Em fevereiro deste ano, Marquetto alegou em publicação nas redes que uma nota técnica do Ministério da Saúde teria ampliado o acesso ao aborto no Brasil. Na realidade, o documento — que foi suspenso após ataques ao governo — apenas reforçava os casos de aborto já previstos em lei, que incluem gravidez com risco de vida à mãe, gestação resultante de estupro e anencefalia do feto.
A desinformação também apareceu em publicações dos deputados Gustavo Gayer e Maurício Marcon.
Três parlamentares — Gayer, Valadares e Márcio Marinho (Republicanos-BA) — também publicaram no Instagram votos pela proibição da “mudança de sexo em crianças com verba da União”. A inclusão dessa vedação na Lei de Diretrizes Orçamentárias, no entanto, é baseada em desinformação, uma vez que crianças e adolescentes não podem passar por cirurgia de afirmação de gênero no Brasil.
OUTRAS DESINFORMAÇÕES
A deputada Erika Hilton (PSOL-SP) também distorceu a PEC 3/2022, conhecida como “PEC das Praias”, ao alegar que o texto privatizaria o litoral brasileiro, que é considerado pela Constituição como um bem público de uso comum do povo.

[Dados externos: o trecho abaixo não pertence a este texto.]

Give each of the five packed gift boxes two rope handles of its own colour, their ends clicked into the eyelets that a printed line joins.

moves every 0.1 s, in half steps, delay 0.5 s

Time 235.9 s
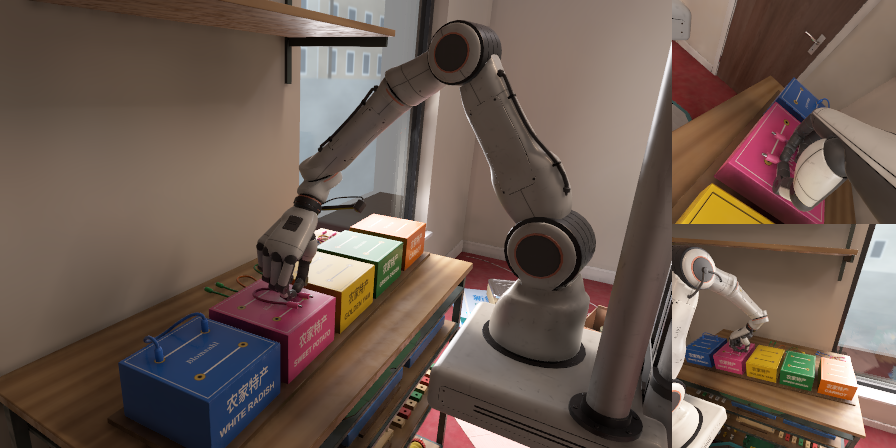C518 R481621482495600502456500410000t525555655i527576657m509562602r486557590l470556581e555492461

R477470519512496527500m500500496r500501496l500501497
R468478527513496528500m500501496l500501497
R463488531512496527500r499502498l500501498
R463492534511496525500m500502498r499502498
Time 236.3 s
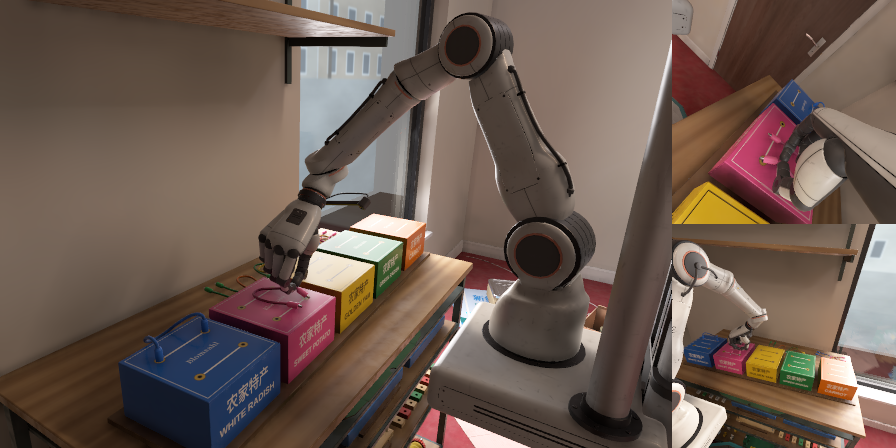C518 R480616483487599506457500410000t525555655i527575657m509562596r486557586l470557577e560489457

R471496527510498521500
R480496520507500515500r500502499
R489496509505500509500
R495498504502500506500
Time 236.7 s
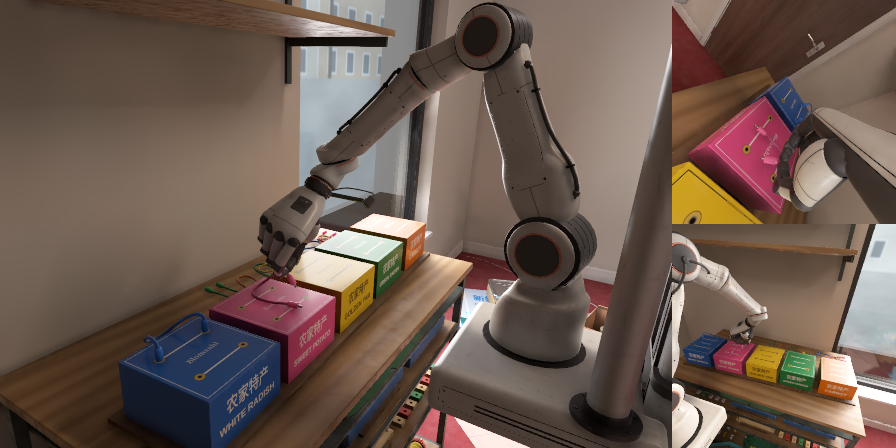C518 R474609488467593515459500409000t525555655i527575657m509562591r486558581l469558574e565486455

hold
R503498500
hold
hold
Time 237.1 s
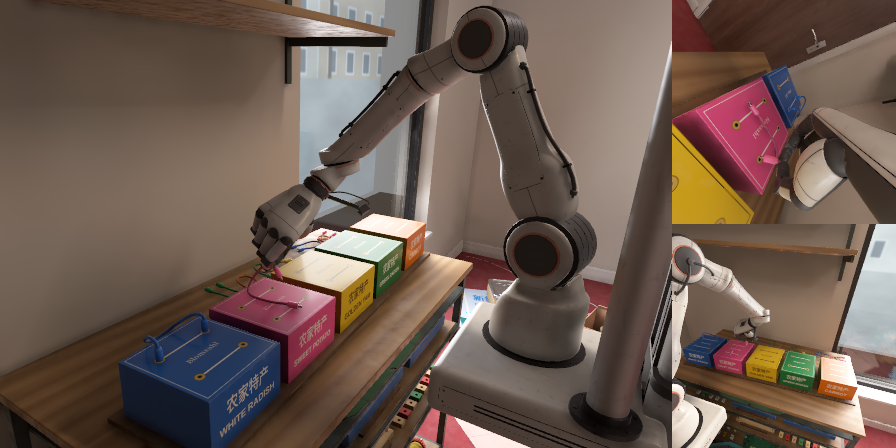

O texto não altera a situação das praias ou de toda a zona costeira, como sugere a mensagem da deputada. Ele, na verdade, permite que os terrenos de marinha — regiões que ficam localizadas antes das faixas de areia — já ocupados sejam transferidos da União para estados, municípios e pessoas físicas e jurídicas. Mesmo se a PEC for aprovada, o artigo 20 da Constituição continua determinando que as praias marítimas e o mar são bens do poder público federal.
Já o deputado Marcel Van Hattem (Novo-RS) compartilhou uma publicação no X (ex-Twitter) do usuário Joaquin Teixeira, perfil que se autointitula como humorístico, para alegar que o governo federal teria liberado R$ 16 bilhões para artistas no fim do ano passado.
A alegação faz referência a peças desinformativas que diziam que o governo Lula teria gasto a quantia citada com a Lei Rouanet (lei nº 8.313/1991) em 2023. Na realidade, a cifra representa o limite de recursos que todos os projetos culturais aprovados no ano poderiam ter captado junto à iniciativa privada. Segundo o governo, do montante aprovado, apenas R$ 1,27 bilhão foi efetivamente obtido pelos projetos até o dia 19 de dezembro daquele ano.
Outro lado. Aos Fatos procurou a assessoria de todos os oito deputados citados na reportagem na tarde desta quinta-feira (6). Eventuais respostas serão adicionadas ao texto assim que forem enviadas.